The King County inquest process has also been a grossly inadequate check. In the last 20 years, no fatal police shooting or death in police custody in Seattle, whether of armed or unarmed suspects, has been ruled unjustified. Regardless of the individual circumstances or of the checks and balances in the system, with that record it's hard to convince people the system is not rigged. Furthermore, plenty of anecdotal evidence bolsters the widespread belief that abuses of power are common in communities of color. Therefore, no matter how honorably SPD officers conduct themselves as individuals, as long as a large segment of society distrusts, fears, and hates the police, SPD has a problem.
PROTESTER'S DEMANDS FOR an independent civilian review board are largely responsible for the apparent police guild concession in recent contract talks that gives the OK to some sort of citizen advisory panel. (Contract details are confidential until the tentative agreement between the city and the Seattle Police Officers' Guild goes to a guild membership vote in the next few weeks.) Without the groundswell of activism by some of the leading members of Seattle's African-American community, particularly the black churches, it's unlikely the city would have held out for the concessions.
The contract adds to what is already a complicated, awkward, multilevel approach to investigating police misconduct. For years, an independent auditor has monitored complaints against SPD. But without the power to conduct investigations, that position has been no more than a rubber stamp for the SPD's own internal investigations. Last November, acting on recommendations from the mayor's committee, the City Council created an Office for Police Accountability (OPA). The Director of the OPA, a civilian, is appointed by the police chief (a feature criticized by many); he or she, in turn, answers to a three-person panel comprised of a city representative, a police officer, and a community member. Although the enabling legislation was passed late last year, no civilian director of the OPA has been hired, pending the outcome of negotiations with the guild.
Press reports indicate the tentative contract agreement calls for a "citizen advisory panel." However, apparently the structure called for is close to the council's version of the OPA, with minimal involvement by private citizens. This won't be enough to satisfy department critics.

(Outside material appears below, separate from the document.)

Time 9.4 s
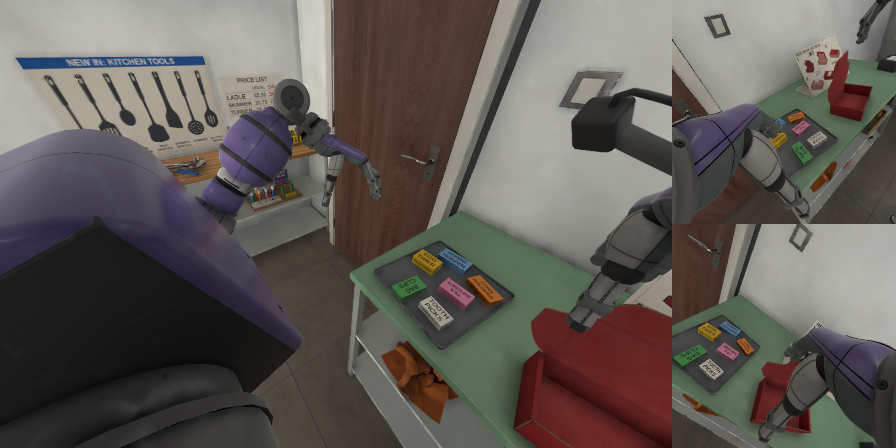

What demonstrators and African-American community leaders want was well summarized by the demands presented to Mayor Schell at the May 15 First A.M.E. meeting. Those demands included an independent citizens review board with investigative and subpoena power, the collection of data on racial profiling and racially disproportionate arrest, a review of the SPD's policy on the use of deadly force, the hiring and promotion of more minorities within SPD, and reform of King County's inquest system.
Reverend Braxton was unimpressed by Schell's performance at First A.M.E. "I thought he genuinely meant well, but he was very poorly prepared for that meeting. He failed to make a general statement to the effect that we all saw something that went terribly wrong. . . . They just recently killed a black man where all eyes can see."
Dustin Washington of the grassroots People's Coalition for Justice, an organization that has been sponsoring regular marches and rallies in support of police accountability, is more blunt. "It was a joke, it was a waste of time," scoffs Washington, who walked out during the meeting. "Hopefully that will be reflected come election time."